Centro Hospitalar Veterinário

Neoplasias nasais do cão e gato

Definição
 
A neoplasia nasal é uma proliferação descontrolada de células que pode ocorrer na cavidade nasal, ou perto dela em cães e gatos de todas as idades, sendo mais comuns a partir dos 5 anos.
As neoplasias nasais são, na sua maioria, malignas e raramente metastizam.
No cão, as mais comuns são o carcinoma de células escamosas e o adenocacinoma, seguindo-se os sarcomas (condro e osteossarcoma). No gato, o linfoma é a neoplasia nasal mais comum.
 
Sinais Clínicos
 
Quando o cão tem uma neoplasia nasal o dono pode reparar em corrimento nasal, por vezes sanguinolento, de uma ou de ambas as narinas; espirros; dispneia (alterações da respiração); distorção da face; estridor nasal (caso a neoplasia oclua uma das cavidades nasais) e, mais raramente, pode estar presente corrimento ocular.
Ao exame físico o médico veterinário pode auscultar estertores (ruídos anormais durante a respiração).
 
Diagnóstico
 
A TAC é o exame de eleição para o diagnóstico de neoplasias nasais sendo que a rinoscopia permite a obtenção de material para biópsia. No entanto a presença de uma massa não significa necessariamente uma neoplasia.

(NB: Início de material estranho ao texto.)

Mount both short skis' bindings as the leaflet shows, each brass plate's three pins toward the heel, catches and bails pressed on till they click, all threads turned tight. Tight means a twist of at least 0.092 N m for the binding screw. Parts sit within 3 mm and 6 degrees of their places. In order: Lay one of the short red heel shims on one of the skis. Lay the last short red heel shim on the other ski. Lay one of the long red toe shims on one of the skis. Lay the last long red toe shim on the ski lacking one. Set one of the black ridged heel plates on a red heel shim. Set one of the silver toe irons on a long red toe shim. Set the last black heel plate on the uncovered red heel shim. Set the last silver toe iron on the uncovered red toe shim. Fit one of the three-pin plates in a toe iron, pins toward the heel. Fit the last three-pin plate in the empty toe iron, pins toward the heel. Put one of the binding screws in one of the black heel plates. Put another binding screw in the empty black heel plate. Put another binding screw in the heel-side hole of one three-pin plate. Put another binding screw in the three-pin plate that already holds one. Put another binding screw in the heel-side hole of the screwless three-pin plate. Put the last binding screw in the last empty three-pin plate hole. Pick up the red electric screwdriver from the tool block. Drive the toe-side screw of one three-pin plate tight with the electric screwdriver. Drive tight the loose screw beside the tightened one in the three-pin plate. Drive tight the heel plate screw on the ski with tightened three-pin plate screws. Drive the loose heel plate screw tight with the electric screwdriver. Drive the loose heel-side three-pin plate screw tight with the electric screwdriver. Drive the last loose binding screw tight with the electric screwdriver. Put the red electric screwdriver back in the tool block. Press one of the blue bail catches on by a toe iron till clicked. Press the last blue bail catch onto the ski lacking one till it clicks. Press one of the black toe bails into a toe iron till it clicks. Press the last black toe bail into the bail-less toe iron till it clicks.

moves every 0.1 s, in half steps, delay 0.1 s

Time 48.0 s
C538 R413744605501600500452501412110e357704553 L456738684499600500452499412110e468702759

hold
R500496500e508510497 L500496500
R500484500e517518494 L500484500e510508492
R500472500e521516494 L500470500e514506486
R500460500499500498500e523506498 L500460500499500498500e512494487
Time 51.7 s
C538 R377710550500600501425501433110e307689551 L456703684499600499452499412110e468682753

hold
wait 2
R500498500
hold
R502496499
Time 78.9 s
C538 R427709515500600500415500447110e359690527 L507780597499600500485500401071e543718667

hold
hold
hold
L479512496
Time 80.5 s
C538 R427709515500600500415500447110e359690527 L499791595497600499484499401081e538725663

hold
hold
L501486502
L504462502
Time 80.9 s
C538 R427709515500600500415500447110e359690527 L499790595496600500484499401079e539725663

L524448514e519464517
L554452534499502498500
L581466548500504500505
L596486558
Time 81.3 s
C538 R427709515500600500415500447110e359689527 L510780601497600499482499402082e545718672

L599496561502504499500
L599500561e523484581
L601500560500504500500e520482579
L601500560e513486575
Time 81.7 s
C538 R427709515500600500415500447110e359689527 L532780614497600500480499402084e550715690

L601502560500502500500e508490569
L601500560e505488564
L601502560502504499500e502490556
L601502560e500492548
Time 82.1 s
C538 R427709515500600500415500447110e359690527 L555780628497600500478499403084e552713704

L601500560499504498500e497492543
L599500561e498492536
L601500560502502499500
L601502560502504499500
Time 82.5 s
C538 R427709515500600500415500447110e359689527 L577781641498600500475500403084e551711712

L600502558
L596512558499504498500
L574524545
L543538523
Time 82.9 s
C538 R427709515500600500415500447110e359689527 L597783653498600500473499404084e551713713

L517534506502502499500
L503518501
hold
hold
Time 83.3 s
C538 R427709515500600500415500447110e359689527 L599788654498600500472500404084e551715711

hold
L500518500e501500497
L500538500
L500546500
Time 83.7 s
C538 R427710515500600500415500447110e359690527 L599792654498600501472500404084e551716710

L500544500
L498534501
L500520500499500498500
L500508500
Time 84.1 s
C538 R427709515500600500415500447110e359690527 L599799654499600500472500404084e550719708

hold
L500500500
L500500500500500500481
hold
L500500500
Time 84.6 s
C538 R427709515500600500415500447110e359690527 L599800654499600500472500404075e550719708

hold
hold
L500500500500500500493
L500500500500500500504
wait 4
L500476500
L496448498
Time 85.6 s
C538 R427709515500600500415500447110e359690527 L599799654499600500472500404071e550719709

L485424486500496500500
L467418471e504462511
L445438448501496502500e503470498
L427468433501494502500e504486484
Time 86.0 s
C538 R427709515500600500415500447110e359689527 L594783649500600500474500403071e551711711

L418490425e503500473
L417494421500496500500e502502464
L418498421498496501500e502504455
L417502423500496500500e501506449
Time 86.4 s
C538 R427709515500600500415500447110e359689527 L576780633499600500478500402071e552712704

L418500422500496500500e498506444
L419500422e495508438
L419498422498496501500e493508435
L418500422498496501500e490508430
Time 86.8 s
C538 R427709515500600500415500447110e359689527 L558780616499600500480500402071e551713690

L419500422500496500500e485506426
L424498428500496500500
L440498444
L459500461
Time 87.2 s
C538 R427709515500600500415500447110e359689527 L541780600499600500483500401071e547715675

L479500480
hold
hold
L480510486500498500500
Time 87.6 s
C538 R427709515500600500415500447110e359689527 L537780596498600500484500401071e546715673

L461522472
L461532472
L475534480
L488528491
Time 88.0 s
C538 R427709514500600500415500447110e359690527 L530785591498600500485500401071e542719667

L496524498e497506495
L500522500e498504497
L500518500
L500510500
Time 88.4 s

A radiografia torácica pode ser recomendada caso se detete alguma alteração dos sons pulmonares e para despiste de metástases pulmonares, embora não sejam comuns.
A biopsia e histopatologia são os únicos meios que permitem confirmar este diagnóstico. Existem vários métodos de recolha do material a ser enviado para análise, nomeadamente lavagens nasais. No caso de não ser conclusivo pode ter de se recorrer a métodos mais invasivos como a rinotomia ventral.
 
Tratamento
 
A radioterapia é o tratamento de eleição para neoplasias nasais, com um risco de recorrência de 60%.
A cirurgia não é normalmente um tratamento eficaz, com a exceção de carcinomais superficiais e craniais em gatos.
A quimioterapia ainda é objeto de estudo como opção de tratamento para este tipo de neoplasia. Num estudo científico foi possível observar a remissão do tumor em 50% dos animais, tratados com fármacos antineoplásicos como a doxorrubicina e a carboplatina associadas ao anti-inflamatório não esteróide piroxicam.